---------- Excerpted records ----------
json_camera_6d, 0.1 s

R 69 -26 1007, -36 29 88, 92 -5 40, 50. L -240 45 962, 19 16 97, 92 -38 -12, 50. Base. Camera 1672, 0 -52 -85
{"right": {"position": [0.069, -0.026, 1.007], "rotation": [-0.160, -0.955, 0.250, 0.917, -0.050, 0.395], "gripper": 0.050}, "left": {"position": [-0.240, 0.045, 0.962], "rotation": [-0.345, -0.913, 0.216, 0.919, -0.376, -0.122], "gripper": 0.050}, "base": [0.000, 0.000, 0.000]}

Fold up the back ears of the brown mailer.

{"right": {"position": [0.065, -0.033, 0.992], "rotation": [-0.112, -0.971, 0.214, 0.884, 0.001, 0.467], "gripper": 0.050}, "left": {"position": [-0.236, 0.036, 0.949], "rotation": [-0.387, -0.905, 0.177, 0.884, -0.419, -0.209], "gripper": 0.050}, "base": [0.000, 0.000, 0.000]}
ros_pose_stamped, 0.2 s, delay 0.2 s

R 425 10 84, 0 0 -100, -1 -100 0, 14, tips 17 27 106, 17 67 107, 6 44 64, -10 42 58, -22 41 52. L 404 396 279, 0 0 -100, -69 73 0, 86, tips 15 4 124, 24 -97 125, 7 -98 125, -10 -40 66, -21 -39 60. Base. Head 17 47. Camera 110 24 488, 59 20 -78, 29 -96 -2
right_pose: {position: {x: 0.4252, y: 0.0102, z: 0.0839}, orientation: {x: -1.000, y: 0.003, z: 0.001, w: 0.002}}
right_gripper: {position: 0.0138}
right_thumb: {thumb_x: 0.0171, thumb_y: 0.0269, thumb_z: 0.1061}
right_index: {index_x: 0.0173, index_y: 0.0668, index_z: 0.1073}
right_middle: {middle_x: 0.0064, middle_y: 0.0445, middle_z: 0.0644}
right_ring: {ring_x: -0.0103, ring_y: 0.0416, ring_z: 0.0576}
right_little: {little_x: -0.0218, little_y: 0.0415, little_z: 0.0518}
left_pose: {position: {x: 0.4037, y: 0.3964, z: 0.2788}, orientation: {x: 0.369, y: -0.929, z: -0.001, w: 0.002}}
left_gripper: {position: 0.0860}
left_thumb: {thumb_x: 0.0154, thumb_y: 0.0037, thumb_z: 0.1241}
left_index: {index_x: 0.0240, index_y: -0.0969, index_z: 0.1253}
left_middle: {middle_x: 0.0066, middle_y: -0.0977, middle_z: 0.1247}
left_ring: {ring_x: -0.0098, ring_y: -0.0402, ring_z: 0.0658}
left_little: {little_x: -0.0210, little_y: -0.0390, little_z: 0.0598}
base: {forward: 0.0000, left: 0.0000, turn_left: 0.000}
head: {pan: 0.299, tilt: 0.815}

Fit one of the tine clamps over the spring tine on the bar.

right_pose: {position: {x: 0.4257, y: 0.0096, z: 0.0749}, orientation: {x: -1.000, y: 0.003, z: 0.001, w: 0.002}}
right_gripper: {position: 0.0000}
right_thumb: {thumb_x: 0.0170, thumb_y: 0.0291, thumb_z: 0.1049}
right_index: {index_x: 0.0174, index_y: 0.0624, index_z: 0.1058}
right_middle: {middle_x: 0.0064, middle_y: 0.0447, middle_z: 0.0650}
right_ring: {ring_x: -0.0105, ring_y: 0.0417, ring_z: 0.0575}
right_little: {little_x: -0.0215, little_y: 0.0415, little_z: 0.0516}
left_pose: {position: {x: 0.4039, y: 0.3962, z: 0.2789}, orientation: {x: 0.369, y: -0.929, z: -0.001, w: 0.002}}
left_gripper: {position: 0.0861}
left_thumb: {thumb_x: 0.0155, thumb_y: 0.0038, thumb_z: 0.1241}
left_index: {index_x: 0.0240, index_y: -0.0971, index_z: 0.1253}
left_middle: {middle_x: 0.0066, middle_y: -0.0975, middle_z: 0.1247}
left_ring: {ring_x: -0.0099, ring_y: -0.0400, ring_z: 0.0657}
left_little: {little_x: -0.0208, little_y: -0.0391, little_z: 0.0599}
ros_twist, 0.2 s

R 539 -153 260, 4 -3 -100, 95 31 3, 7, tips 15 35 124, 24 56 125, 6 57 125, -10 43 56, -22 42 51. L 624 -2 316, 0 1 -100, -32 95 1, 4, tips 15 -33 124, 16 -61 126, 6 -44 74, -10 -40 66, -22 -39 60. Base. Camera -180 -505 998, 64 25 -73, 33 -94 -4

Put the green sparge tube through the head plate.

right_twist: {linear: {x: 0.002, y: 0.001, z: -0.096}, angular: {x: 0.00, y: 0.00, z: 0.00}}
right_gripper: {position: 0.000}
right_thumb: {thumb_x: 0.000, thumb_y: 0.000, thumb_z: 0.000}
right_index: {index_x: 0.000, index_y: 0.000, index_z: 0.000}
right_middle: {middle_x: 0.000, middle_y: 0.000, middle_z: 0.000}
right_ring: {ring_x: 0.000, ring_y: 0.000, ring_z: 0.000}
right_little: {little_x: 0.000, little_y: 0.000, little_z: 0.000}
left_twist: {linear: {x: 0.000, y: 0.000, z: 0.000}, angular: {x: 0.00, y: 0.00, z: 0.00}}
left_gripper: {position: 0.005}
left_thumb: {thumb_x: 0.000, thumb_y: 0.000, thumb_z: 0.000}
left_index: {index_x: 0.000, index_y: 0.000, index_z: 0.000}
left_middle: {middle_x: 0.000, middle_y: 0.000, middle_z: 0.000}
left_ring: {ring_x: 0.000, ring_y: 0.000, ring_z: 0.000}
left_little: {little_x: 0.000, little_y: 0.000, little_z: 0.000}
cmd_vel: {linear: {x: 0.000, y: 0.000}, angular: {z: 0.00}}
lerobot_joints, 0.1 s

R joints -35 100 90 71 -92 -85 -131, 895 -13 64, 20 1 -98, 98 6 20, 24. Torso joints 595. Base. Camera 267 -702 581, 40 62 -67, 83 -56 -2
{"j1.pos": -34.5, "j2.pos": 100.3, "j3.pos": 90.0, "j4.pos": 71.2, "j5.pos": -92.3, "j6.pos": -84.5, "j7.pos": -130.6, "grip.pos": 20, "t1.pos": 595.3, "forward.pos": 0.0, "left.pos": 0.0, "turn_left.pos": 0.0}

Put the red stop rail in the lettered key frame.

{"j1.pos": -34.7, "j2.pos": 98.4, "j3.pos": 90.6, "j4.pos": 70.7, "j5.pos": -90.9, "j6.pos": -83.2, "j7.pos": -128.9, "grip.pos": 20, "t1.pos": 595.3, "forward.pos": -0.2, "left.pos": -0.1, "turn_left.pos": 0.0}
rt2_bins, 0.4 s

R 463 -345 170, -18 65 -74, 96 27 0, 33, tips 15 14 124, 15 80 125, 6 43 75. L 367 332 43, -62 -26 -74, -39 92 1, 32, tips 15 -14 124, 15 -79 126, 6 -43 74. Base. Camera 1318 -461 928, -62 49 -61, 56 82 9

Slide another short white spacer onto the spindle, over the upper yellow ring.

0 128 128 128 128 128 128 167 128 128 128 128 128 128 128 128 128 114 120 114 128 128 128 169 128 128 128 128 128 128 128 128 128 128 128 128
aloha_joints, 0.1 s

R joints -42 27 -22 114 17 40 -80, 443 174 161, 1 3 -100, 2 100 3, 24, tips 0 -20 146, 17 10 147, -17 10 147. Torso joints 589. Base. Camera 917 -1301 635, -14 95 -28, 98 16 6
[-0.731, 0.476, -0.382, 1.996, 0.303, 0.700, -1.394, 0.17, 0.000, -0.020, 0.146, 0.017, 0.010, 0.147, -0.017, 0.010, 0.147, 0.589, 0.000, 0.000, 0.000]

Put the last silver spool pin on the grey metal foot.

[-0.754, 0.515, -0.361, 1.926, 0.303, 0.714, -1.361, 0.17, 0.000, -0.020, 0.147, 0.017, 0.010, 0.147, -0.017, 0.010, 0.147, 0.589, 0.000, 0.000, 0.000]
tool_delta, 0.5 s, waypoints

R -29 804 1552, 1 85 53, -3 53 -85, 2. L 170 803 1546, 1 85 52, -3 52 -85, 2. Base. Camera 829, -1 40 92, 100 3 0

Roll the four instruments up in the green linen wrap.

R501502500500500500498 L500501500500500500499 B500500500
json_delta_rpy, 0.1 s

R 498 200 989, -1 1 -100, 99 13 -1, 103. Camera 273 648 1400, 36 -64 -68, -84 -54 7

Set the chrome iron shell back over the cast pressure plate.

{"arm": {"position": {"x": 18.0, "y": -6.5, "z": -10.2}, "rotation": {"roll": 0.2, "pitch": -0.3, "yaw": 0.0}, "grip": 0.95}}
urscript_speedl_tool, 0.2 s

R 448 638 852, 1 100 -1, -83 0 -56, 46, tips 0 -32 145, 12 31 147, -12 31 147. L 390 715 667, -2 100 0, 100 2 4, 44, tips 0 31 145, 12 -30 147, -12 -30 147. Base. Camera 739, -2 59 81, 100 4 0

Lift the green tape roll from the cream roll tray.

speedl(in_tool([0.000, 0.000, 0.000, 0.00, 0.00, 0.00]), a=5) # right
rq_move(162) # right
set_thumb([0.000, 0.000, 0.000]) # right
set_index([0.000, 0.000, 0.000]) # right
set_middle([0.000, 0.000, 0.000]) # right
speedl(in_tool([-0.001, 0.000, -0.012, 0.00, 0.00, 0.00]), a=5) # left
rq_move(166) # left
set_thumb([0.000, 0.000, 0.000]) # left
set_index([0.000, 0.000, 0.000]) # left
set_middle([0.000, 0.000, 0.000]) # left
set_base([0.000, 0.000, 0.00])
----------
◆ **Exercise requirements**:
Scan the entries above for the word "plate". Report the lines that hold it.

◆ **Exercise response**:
Put the green sparge tube through the head plate.
Set the chrome iron shell back over the cast pressure plate.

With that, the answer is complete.